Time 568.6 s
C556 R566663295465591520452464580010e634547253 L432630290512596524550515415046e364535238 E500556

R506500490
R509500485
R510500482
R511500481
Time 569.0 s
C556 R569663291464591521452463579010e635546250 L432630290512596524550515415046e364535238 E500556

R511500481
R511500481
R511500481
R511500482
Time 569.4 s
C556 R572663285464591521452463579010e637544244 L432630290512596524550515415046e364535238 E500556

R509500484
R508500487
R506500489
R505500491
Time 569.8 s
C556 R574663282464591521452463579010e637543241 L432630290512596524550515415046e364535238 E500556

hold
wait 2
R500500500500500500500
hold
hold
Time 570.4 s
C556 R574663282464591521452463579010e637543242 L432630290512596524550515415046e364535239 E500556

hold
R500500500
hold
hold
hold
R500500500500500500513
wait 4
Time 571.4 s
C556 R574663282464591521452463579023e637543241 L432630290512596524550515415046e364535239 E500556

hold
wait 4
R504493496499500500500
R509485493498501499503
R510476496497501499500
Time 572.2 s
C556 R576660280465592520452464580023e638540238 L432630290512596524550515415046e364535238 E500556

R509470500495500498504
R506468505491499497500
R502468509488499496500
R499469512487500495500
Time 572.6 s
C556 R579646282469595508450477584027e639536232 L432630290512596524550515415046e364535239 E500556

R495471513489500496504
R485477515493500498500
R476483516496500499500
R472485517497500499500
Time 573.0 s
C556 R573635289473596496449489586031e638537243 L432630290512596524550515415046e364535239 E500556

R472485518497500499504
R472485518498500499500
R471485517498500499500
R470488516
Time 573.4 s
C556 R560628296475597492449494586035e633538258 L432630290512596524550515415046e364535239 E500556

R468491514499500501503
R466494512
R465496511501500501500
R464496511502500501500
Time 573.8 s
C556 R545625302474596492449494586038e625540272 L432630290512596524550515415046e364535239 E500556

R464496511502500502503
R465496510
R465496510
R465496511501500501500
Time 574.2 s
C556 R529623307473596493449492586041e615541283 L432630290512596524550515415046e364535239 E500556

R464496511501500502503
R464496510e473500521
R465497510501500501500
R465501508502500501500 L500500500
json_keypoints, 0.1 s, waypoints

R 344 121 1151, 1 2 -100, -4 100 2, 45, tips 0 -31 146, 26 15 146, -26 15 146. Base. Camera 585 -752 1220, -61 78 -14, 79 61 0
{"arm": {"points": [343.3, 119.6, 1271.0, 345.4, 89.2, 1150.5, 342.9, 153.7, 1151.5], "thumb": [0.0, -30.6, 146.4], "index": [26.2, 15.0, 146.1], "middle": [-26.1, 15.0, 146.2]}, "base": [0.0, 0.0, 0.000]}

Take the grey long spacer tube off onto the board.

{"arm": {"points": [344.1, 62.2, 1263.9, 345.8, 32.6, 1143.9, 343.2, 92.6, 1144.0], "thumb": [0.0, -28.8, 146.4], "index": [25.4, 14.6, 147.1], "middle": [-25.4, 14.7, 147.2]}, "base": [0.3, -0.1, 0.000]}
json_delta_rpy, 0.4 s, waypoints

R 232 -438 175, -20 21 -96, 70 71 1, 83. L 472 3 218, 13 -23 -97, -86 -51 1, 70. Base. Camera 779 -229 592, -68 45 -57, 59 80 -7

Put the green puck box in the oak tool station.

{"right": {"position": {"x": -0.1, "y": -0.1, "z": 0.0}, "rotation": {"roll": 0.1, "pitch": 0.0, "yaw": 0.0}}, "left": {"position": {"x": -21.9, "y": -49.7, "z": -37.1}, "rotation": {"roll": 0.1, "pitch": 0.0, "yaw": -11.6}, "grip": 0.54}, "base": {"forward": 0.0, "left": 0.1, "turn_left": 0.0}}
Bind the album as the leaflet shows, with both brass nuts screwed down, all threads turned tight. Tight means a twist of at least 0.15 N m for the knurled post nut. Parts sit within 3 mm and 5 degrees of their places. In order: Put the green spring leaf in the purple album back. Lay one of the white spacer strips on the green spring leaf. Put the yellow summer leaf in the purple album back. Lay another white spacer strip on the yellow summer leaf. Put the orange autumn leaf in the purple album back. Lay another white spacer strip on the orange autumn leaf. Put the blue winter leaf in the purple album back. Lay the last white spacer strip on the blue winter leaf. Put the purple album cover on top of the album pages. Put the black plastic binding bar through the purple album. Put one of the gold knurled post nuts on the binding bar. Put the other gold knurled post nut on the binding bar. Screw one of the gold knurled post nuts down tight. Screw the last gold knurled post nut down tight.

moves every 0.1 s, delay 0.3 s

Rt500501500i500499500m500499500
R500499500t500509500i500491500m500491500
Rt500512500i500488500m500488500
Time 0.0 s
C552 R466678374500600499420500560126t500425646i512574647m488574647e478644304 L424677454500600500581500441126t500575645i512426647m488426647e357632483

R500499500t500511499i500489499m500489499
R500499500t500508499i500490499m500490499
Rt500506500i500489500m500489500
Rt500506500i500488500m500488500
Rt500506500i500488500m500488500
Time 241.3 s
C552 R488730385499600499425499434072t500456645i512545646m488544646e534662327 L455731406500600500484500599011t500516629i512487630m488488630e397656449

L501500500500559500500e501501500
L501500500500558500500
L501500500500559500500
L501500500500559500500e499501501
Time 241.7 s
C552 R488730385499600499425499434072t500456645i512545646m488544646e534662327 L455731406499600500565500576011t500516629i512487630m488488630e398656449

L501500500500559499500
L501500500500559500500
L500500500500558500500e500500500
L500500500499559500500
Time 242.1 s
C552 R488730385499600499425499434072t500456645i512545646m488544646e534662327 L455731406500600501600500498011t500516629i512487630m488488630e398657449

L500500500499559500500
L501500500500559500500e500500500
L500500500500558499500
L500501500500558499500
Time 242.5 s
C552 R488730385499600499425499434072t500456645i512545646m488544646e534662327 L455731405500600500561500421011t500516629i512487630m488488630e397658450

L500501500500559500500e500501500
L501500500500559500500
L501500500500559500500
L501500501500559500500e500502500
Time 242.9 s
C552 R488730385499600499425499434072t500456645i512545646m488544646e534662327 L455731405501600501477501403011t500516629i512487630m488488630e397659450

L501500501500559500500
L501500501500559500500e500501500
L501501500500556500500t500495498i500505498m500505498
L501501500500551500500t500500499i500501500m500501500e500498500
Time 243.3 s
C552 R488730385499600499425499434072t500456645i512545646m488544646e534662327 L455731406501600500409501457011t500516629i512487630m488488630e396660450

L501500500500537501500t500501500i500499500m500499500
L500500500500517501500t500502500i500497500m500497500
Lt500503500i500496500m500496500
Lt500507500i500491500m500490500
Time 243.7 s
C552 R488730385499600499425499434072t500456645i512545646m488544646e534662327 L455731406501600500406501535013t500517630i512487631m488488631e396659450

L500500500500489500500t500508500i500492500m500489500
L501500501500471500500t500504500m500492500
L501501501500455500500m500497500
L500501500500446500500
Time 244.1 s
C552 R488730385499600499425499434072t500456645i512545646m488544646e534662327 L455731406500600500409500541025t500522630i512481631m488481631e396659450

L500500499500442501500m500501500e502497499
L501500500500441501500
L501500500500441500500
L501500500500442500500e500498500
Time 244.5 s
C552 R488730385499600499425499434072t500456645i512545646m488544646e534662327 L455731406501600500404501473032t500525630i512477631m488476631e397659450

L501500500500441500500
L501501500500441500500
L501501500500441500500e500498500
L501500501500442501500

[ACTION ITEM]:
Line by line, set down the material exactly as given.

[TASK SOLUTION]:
Time 568.6 s
C556 R566663295465591520452464580010e634547253 L432630290512596524550515415046e364535238 E500556

R506500490
R509500485
R510500482
R511500481
Time 569.0 s
C556 R569663291464591521452463579010e635546250 L432630290512596524550515415046e364535238 E500556

R511500481
R511500481
R511500481
R511500482
Time 569.4 s
C556 R572663285464591521452463579010e637544244 L432630290512596524550515415046e364535238 E500556

R509500484
R508500487
R506500489
R505500491
Time 569.8 s
C556 R574663282464591521452463579010e637543241 L432630290512596524550515415046e364535238 E500556

hold
wait 2
R500500500500500500500
hold
hold
Time 570.4 s
C556 R574663282464591521452463579010e637543242 L432630290512596524550515415046e364535239 E500556

hold
R500500500
hold
hold
hold
R500500500500500500513
wait 4
Time 571.4 s
C556 R574663282464591521452463579023e637543241 L432630290512596524550515415046e364535239 E500556

hold
wait 4
R504493496499500500500
R509485493498501499503
R510476496497501499500
Time 572.2 s
C556 R576660280465592520452464580023e638540238 L432630290512596524550515415046e364535238 E500556

R509470500495500498504
R506468505491499497500
R502468509488499496500
R499469512487500495500
Time 572.6 s
C556 R579646282469595508450477584027e639536232 L432630290512596524550515415046e364535239 E500556

R495471513489500496504
R485477515493500498500
R476483516496500499500
R472485517497500499500
Time 573.0 s
C556 R573635289473596496449489586031e638537243 L432630290512596524550515415046e364535239 E500556

R472485518497500499504
R472485518498500499500
R471485517498500499500
R470488516
Time 573.4 s
C556 R560628296475597492449494586035e633538258 L432630290512596524550515415046e364535239 E500556

R468491514499500501503
R466494512
R465496511501500501500
R464496511502500501500
Time 573.8 s
C556 R545625302474596492449494586038e625540272 L432630290512596524550515415046e364535239 E500556

R464496511502500502503
R465496510
R465496510
R465496511501500501500
Time 574.2 s
C556 R529623307473596493449492586041e615541283 L432630290512596524550515415046e364535239 E500556

R464496511501500502503
R464496510e473500521
R465497510501500501500
R465501508502500501500 L500500500
json_keypoints, 0.1 s, waypoints

R 344 121 1151, 1 2 -100, -4 100 2, 45, tips 0 -31 146, 26 15 146, -26 15 146. Base. Camera 585 -752 1220, -61 78 -14, 79 61 0
{"arm": {"points": [343.3, 119.6, 1271.0, 345.4, 89.2, 1150.5, 342.9, 153.7, 1151.5], "thumb": [0.0, -30.6, 146.4], "index": [26.2, 15.0, 146.1], "middle": [-26.1, 15.0, 146.2]}, "base": [0.0, 0.0, 0.000]}

Take the grey long spacer tube off onto the board.

{"arm": {"points": [344.1, 62.2, 1263.9, 345.8, 32.6, 1143.9, 343.2, 92.6, 1144.0], "thumb": [0.0, -28.8, 146.4], "index": [25.4, 14.6, 147.1], "middle": [-25.4, 14.7, 147.2]}, "base": [0.3, -0.1, 0.000]}
json_delta_rpy, 0.4 s, waypoints

R 232 -438 175, -20 21 -96, 70 71 1, 83. L 472 3 218, 13 -23 -97, -86 -51 1, 70. Base. Camera 779 -229 592, -68 45 -57, 59 80 -7

Put the green puck box in the oak tool station.

{"right": {"position": {"x": -0.1, "y": -0.1, "z": 0.0}, "rotation": {"roll": 0.1, "pitch": 0.0, "yaw": 0.0}}, "left": {"position": {"x": -21.9, "y": -49.7, "z": -37.1}, "rotation": {"roll": 0.1, "pitch": 0.0, "yaw": -11.6}, "grip": 0.54}, "base": {"forward": 0.0, "left": 0.1, "turn_left": 0.0}}
Bind the album as the leaflet shows, with both brass nuts screwed down, all threads turned tight. Tight means a twist of at least 0.15 N m for the knurled post nut. Parts sit within 3 mm and 5 degrees of their places. In order: Put the green spring leaf in the purple album back. Lay one of the white spacer strips on the green spring leaf. Put the yellow summer leaf in the purple album back. Lay another white spacer strip on the yellow summer leaf. Put the orange autumn leaf in the purple album back. Lay another white spacer strip on the orange autumn leaf. Put the blue winter leaf in the purple album back. Lay the last white spacer strip on the blue winter leaf. Put the purple album cover on top of the album pages. Put the black plastic binding bar through the purple album. Put one of the gold knurled post nuts on the binding bar. Put the other gold knurled post nut on the binding bar. Screw one of the gold knurled post nuts down tight. Screw the last gold knurled post nut down tight.

moves every 0.1 s, delay 0.3 s

Rt500501500i500499500m500499500
R500499500t500509500i500491500m500491500
Rt500512500i500488500m500488500
Time 0.0 s
C552 R466678374500600499420500560126t500425646i512574647m488574647e478644304 L424677454500600500581500441126t500575645i512426647m488426647e357632483

R500499500t500511499i500489499m500489499
R500499500t500508499i500490499m500490499
Rt500506500i500489500m500489500
Rt500506500i500488500m500488500
Rt500506500i500488500m500488500
Time 241.3 s
C552 R488730385499600499425499434072t500456645i512545646m488544646e534662327 L455731406500600500484500599011t500516629i512487630m488488630e397656449

L501500500500559500500e501501500
L501500500500558500500
L501500500500559500500
L501500500500559500500e499501501
Time 241.7 s
C552 R488730385499600499425499434072t500456645i512545646m488544646e534662327 L455731406499600500565500576011t500516629i512487630m488488630e398656449

L501500500500559499500
L501500500500559500500
L500500500500558500500e500500500
L500500500499559500500
Time 242.1 s
C552 R488730385499600499425499434072t500456645i512545646m488544646e534662327 L455731406500600501600500498011t500516629i512487630m488488630e398657449

L500500500499559500500
L501500500500559500500e500500500
L500500500500558499500
L500501500500558499500
Time 242.5 s
C552 R488730385499600499425499434072t500456645i512545646m488544646e534662327 L455731405500600500561500421011t500516629i512487630m488488630e397658450

L500501500500559500500e500501500
L501500500500559500500
L501500500500559500500
L501500501500559500500e500502500
Time 242.9 s
C552 R488730385499600499425499434072t500456645i512545646m488544646e534662327 L455731405501600501477501403011t500516629i512487630m488488630e397659450

L501500501500559500500
L501500501500559500500e500501500
L501501500500556500500t500495498i500505498m500505498
L501501500500551500500t500500499i500501500m500501500e500498500
Time 243.3 s
C552 R488730385499600499425499434072t500456645i512545646m488544646e534662327 L455731406501600500409501457011t500516629i512487630m488488630e396660450

L501500500500537501500t500501500i500499500m500499500
L500500500500517501500t500502500i500497500m500497500
Lt500503500i500496500m500496500
Lt500507500i500491500m500490500
Time 243.7 s
C552 R488730385499600499425499434072t500456645i512545646m488544646e534662327 L455731406501600500406501535013t500517630i512487631m488488631e396659450

L500500500500489500500t500508500i500492500m500489500
L501500501500471500500t500504500m500492500
L501501501500455500500m500497500
L500501500500446500500
Time 244.1 s
C552 R488730385499600499425499434072t500456645i512545646m488544646e534662327 L455731406500600500409500541025t500522630i512481631m488481631e396659450

L500500499500442501500m500501500e502497499
L501500500500441501500
L501500500500441500500
L501500500500442500500e500498500
Time 244.5 s
C552 R488730385499600499425499434072t500456645i512545646m488544646e534662327 L455731406501600500404501473032t500525630i512477631m488476631e397659450

L501500500500441500500
L501501500500441500500
L501501500500441500500e500498500
L501500501500442501500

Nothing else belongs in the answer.